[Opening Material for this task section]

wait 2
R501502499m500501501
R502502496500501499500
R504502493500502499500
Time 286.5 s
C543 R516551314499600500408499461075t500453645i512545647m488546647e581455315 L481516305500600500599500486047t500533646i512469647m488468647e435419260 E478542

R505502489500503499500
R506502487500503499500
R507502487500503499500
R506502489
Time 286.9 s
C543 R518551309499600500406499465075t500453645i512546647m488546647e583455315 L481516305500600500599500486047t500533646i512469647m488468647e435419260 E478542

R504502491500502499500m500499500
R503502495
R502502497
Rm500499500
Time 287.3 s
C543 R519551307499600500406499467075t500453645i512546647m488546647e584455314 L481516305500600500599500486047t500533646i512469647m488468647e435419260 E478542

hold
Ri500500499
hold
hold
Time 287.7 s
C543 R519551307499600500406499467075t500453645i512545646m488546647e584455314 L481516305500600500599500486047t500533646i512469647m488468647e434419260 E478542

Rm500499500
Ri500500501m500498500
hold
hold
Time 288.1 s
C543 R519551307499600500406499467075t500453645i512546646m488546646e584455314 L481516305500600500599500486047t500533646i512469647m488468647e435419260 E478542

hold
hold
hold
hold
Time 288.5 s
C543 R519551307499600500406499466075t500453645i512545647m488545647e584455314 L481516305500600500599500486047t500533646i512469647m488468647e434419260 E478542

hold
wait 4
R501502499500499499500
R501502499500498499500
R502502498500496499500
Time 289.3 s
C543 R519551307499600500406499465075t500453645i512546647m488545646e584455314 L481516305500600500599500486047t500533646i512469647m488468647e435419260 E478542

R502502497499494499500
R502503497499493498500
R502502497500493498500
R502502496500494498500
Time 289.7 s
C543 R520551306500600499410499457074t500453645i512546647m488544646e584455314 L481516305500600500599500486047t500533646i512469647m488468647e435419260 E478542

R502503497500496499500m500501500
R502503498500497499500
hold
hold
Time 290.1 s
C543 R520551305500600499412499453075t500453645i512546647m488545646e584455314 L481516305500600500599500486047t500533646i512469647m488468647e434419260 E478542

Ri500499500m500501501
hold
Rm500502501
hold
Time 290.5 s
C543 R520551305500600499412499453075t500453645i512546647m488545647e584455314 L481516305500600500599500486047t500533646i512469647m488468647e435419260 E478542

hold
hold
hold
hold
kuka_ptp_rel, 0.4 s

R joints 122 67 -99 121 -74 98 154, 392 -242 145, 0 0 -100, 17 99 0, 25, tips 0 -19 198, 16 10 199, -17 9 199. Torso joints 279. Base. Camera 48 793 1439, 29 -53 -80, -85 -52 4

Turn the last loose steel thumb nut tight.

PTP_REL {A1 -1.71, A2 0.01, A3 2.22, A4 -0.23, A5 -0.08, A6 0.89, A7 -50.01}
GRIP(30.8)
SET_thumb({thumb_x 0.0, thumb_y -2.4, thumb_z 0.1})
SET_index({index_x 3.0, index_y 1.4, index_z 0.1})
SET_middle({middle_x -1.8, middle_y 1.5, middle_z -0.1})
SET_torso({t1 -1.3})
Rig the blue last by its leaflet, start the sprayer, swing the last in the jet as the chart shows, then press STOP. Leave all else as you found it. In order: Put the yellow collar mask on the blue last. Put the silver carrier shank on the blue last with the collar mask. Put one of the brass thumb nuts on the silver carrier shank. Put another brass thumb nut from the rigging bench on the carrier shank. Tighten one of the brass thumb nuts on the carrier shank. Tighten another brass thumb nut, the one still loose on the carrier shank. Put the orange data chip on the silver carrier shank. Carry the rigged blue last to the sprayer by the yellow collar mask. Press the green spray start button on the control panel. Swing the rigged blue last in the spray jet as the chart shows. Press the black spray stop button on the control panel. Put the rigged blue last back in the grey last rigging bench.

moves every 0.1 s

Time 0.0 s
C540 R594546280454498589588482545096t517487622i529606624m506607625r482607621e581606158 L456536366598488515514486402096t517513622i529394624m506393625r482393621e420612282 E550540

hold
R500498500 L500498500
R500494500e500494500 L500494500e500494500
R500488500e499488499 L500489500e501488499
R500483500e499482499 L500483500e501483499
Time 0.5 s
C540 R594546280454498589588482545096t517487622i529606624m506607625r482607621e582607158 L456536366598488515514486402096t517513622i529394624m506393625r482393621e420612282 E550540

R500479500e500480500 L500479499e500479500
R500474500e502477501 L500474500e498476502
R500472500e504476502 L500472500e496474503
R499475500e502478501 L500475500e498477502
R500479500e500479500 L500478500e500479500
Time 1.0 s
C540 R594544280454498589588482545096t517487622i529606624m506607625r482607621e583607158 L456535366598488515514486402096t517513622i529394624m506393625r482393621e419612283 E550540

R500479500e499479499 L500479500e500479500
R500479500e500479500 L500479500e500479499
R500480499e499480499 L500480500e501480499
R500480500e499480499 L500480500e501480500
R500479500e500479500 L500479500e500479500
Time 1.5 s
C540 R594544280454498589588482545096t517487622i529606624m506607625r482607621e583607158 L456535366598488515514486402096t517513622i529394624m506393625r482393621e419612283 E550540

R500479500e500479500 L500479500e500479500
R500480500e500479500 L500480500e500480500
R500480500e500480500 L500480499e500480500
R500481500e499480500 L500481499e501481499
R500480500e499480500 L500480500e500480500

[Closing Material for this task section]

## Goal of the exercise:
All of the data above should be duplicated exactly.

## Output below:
wait 2
R501502499m500501501
R502502496500501499500
R504502493500502499500
Time 286.5 s
C543 R516551314499600500408499461075t500453645i512545647m488546647e581455315 L481516305500600500599500486047t500533646i512469647m488468647e435419260 E478542

R505502489500503499500
R506502487500503499500
R507502487500503499500
R506502489
Time 286.9 s
C543 R518551309499600500406499465075t500453645i512546647m488546647e583455315 L481516305500600500599500486047t500533646i512469647m488468647e435419260 E478542

R504502491500502499500m500499500
R503502495
R502502497
Rm500499500
Time 287.3 s
C543 R519551307499600500406499467075t500453645i512546647m488546647e584455314 L481516305500600500599500486047t500533646i512469647m488468647e435419260 E478542

hold
Ri500500499
hold
hold
Time 287.7 s
C543 R519551307499600500406499467075t500453645i512545646m488546647e584455314 L481516305500600500599500486047t500533646i512469647m488468647e434419260 E478542

Rm500499500
Ri500500501m500498500
hold
hold
Time 288.1 s
C543 R519551307499600500406499467075t500453645i512546646m488546646e584455314 L481516305500600500599500486047t500533646i512469647m488468647e435419260 E478542

hold
hold
hold
hold
Time 288.5 s
C543 R519551307499600500406499466075t500453645i512545647m488545647e584455314 L481516305500600500599500486047t500533646i512469647m488468647e434419260 E478542

hold
wait 4
R501502499500499499500
R501502499500498499500
R502502498500496499500
Time 289.3 s
C543 R519551307499600500406499465075t500453645i512546647m488545646e584455314 L481516305500600500599500486047t500533646i512469647m488468647e435419260 E478542

R502502497499494499500
R502503497499493498500
R502502497500493498500
R502502496500494498500
Time 289.7 s
C543 R520551306500600499410499457074t500453645i512546647m488544646e584455314 L481516305500600500599500486047t500533646i512469647m488468647e435419260 E478542

R502503497500496499500m500501500
R502503498500497499500
hold
hold
Time 290.1 s
C543 R520551305500600499412499453075t500453645i512546647m488545646e584455314 L481516305500600500599500486047t500533646i512469647m488468647e434419260 E478542

Ri500499500m500501501
hold
Rm500502501
hold
Time 290.5 s
C543 R520551305500600499412499453075t500453645i512546647m488545647e584455314 L481516305500600500599500486047t500533646i512469647m488468647e435419260 E478542

hold
hold
hold
hold
kuka_ptp_rel, 0.4 s

R joints 122 67 -99 121 -74 98 154, 392 -242 145, 0 0 -100, 17 99 0, 25, tips 0 -19 198, 16 10 199, -17 9 199. Torso joints 279. Base. Camera 48 793 1439, 29 -53 -80, -85 -52 4

Turn the last loose steel thumb nut tight.

PTP_REL {A1 -1.71, A2 0.01, A3 2.22, A4 -0.23, A5 -0.08, A6 0.89, A7 -50.01}
GRIP(30.8)
SET_thumb({thumb_x 0.0, thumb_y -2.4, thumb_z 0.1})
SET_index({index_x 3.0, index_y 1.4, index_z 0.1})
SET_middle({middle_x -1.8, middle_y 1.5, middle_z -0.1})
SET_torso({t1 -1.3})
Rig the blue last by its leaflet, start the sprayer, swing the last in the jet as the chart shows, then press STOP. Leave all else as you found it. In order: Put the yellow collar mask on the blue last. Put the silver carrier shank on the blue last with the collar mask. Put one of the brass thumb nuts on the silver carrier shank. Put another brass thumb nut from the rigging bench on the carrier shank. Tighten one of the brass thumb nuts on the carrier shank. Tighten another brass thumb nut, the one still loose on the carrier shank. Put the orange data chip on the silver carrier shank. Carry the rigged blue last to the sprayer by the yellow collar mask. Press the green spray start button on the control panel. Swing the rigged blue last in the spray jet as the chart shows. Press the black spray stop button on the control panel. Put the rigged blue last back in the grey last rigging bench.

moves every 0.1 s

Time 0.0 s
C540 R594546280454498589588482545096t517487622i529606624m506607625r482607621e581606158 L456536366598488515514486402096t517513622i529394624m506393625r482393621e420612282 E550540

hold
R500498500 L500498500
R500494500e500494500 L500494500e500494500
R500488500e499488499 L500489500e501488499
R500483500e499482499 L500483500e501483499
Time 0.5 s
C540 R594546280454498589588482545096t517487622i529606624m506607625r482607621e582607158 L456536366598488515514486402096t517513622i529394624m506393625r482393621e420612282 E550540

R500479500e500480500 L500479499e500479500
R500474500e502477501 L500474500e498476502
R500472500e504476502 L500472500e496474503
R499475500e502478501 L500475500e498477502
R500479500e500479500 L500478500e500479500
Time 1.0 s
C540 R594544280454498589588482545096t517487622i529606624m506607625r482607621e583607158 L456535366598488515514486402096t517513622i529394624m506393625r482393621e419612283 E550540

R500479500e499479499 L500479500e500479500
R500479500e500479500 L500479500e500479499
R500480499e499480499 L500480500e501480499
R500480500e499480499 L500480500e501480500
R500479500e500479500 L500479500e500479500
Time 1.5 s
C540 R594544280454498589588482545096t517487622i529606624m506607625r482607621e583607158 L456535366598488515514486402096t517513622i529394624m506393625r482393621e419612283 E550540

R500479500e500479500 L500479500e500479500
R500480500e500479500 L500480500e500480500
R500480500e500480500 L500480499e500480500
R500481500e499480500 L500481499e501481499
R500480500e499480500 L500480500e500480500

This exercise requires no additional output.